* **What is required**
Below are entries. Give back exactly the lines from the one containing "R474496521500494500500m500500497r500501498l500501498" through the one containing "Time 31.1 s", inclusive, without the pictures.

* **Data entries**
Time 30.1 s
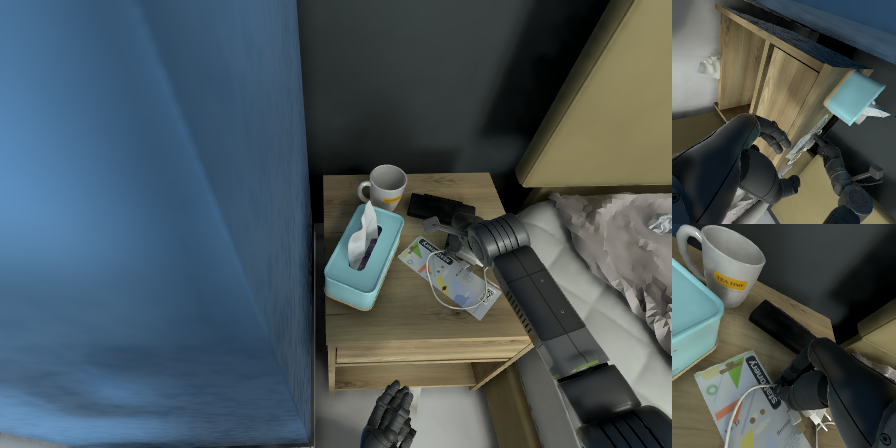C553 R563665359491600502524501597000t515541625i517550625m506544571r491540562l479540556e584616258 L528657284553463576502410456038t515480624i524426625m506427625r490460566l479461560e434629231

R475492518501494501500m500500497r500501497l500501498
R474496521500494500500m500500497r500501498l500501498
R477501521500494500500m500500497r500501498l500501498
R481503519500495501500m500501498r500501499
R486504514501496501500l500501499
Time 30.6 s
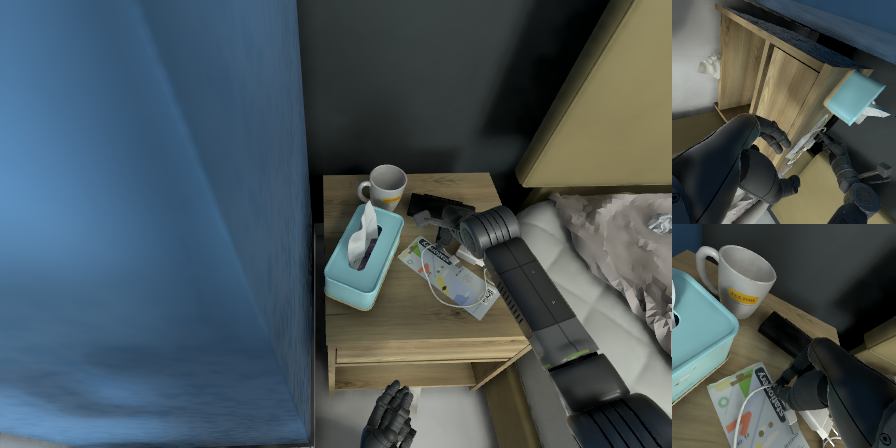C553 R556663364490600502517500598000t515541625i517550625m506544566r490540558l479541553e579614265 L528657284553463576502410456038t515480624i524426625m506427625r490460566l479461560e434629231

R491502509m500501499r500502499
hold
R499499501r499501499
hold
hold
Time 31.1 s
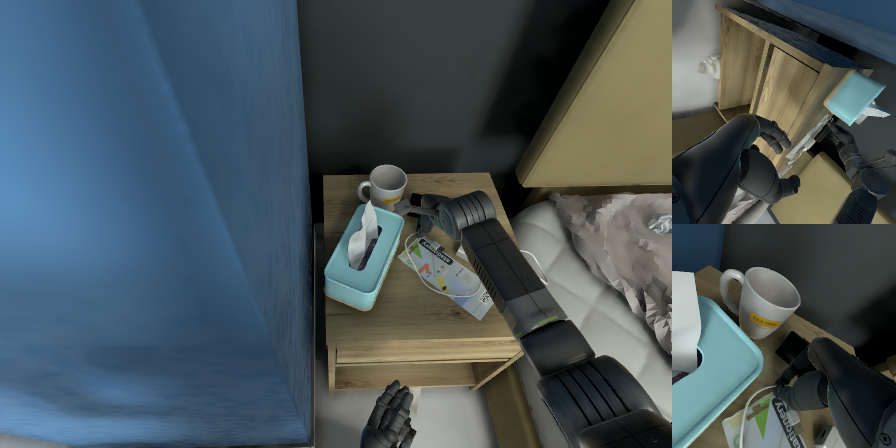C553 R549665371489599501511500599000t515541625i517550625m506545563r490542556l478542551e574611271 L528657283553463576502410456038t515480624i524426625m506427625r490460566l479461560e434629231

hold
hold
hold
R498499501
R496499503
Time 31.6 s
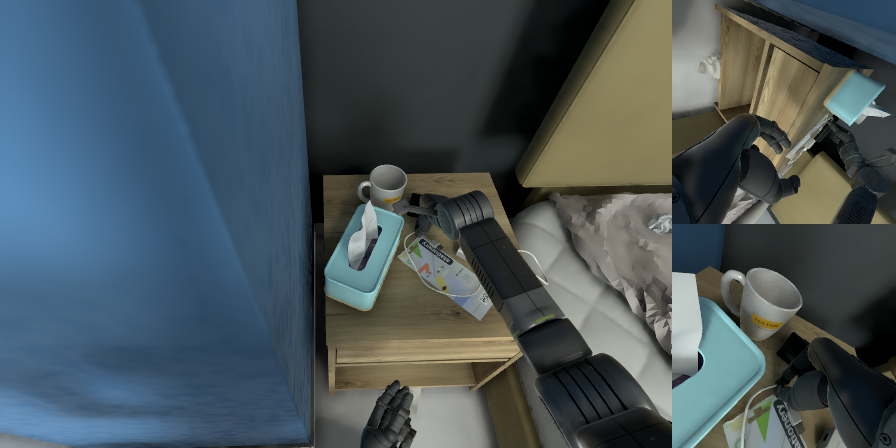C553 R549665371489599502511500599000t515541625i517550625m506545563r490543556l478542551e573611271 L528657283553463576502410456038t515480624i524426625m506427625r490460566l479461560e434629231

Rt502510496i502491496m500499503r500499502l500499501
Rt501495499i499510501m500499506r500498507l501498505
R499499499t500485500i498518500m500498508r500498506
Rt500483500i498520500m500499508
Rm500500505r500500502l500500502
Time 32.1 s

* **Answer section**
R474496521500494500500m500500497r500501498l500501498
R477501521500494500500m500500497r500501498l500501498
R481503519500495501500m500501498r500501499
R486504514501496501500l500501499
Time 30.6 s
C553 R556663364490600502517500598000t515541625i517550625m506544566r490540558l479541553e579614265 L528657284553463576502410456038t515480624i524426625m506427625r490460566l479461560e434629231

R491502509m500501499r500502499
hold
R499499501r499501499
hold
hold
Time 31.1 s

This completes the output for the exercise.